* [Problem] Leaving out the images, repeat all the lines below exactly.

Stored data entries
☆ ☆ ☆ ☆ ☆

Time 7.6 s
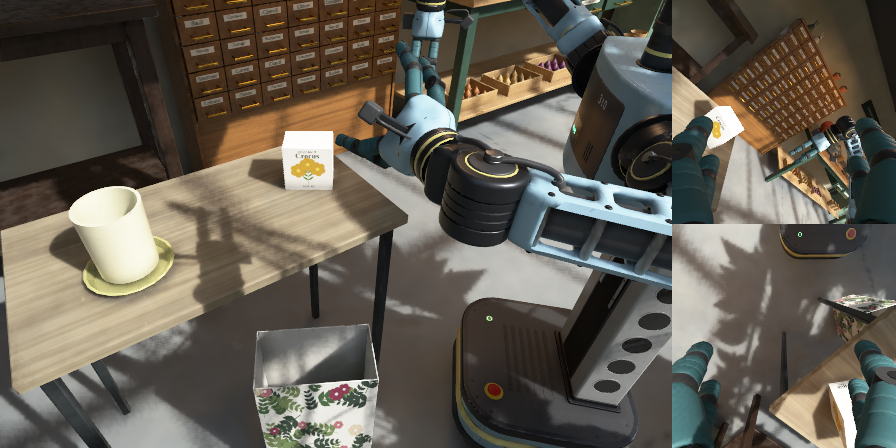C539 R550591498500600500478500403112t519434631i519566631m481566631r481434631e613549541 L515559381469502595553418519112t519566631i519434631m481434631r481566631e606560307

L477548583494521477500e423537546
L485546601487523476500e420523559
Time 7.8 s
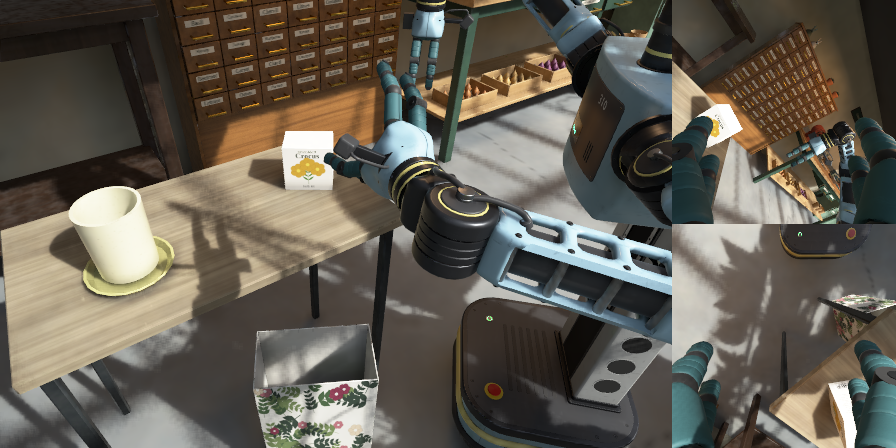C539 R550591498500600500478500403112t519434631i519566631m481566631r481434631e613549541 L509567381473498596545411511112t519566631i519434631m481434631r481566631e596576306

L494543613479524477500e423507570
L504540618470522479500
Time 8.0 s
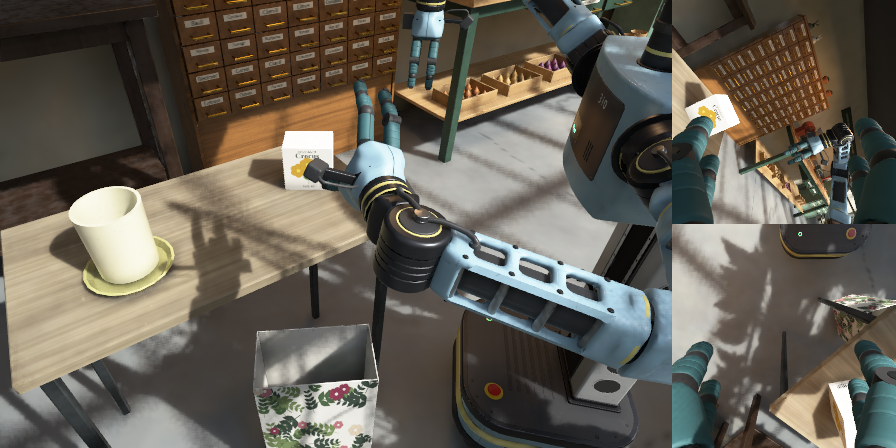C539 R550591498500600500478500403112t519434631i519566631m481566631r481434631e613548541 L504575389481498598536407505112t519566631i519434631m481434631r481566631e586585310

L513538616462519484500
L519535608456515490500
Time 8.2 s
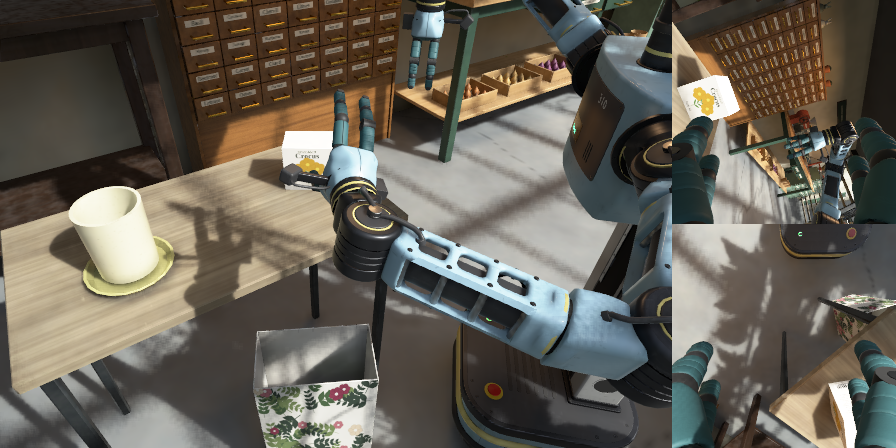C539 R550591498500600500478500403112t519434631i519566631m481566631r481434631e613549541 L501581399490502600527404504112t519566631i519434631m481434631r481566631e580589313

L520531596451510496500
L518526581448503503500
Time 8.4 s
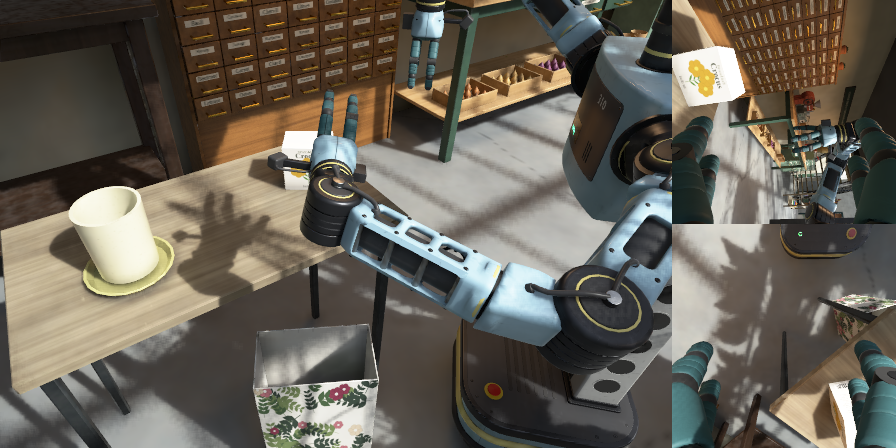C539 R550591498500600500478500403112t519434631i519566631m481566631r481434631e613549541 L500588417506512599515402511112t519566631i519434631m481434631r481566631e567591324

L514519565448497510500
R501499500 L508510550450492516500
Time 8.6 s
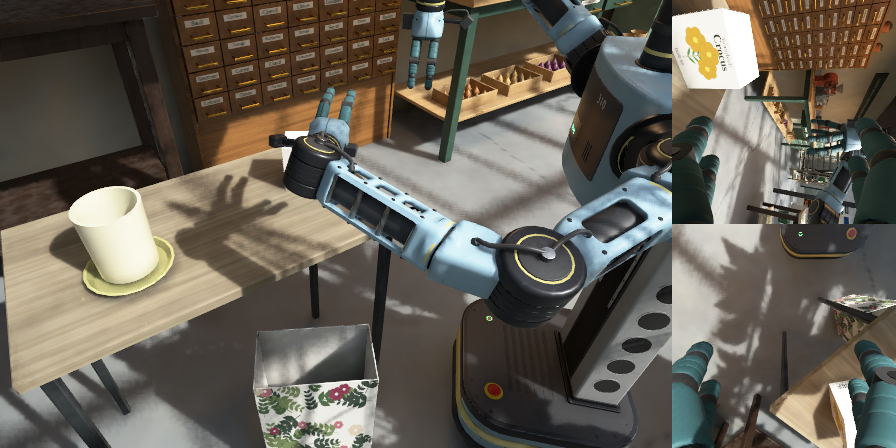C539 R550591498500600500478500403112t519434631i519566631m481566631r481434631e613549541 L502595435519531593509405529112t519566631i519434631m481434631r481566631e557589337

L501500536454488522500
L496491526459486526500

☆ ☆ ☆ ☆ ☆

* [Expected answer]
Time 7.6 s
C539 R550591498500600500478500403112t519434631i519566631m481566631r481434631e613549541 L515559381469502595553418519112t519566631i519434631m481434631r481566631e606560307

L477548583494521477500e423537546
L485546601487523476500e420523559
Time 7.8 s
C539 R550591498500600500478500403112t519434631i519566631m481566631r481434631e613549541 L509567381473498596545411511112t519566631i519434631m481434631r481566631e596576306

L494543613479524477500e423507570
L504540618470522479500
Time 8.0 s
C539 R550591498500600500478500403112t519434631i519566631m481566631r481434631e613548541 L504575389481498598536407505112t519566631i519434631m481434631r481566631e586585310

L513538616462519484500
L519535608456515490500
Time 8.2 s
C539 R550591498500600500478500403112t519434631i519566631m481566631r481434631e613549541 L501581399490502600527404504112t519566631i519434631m481434631r481566631e580589313

L520531596451510496500
L518526581448503503500
Time 8.4 s
C539 R550591498500600500478500403112t519434631i519566631m481566631r481434631e613549541 L500588417506512599515402511112t519566631i519434631m481434631r481566631e567591324

L514519565448497510500
R501499500 L508510550450492516500
Time 8.6 s
C539 R550591498500600500478500403112t519434631i519566631m481566631r481434631e613549541 L502595435519531593509405529112t519566631i519434631m481434631r481566631e557589337

L501500536454488522500
L496491526459486526500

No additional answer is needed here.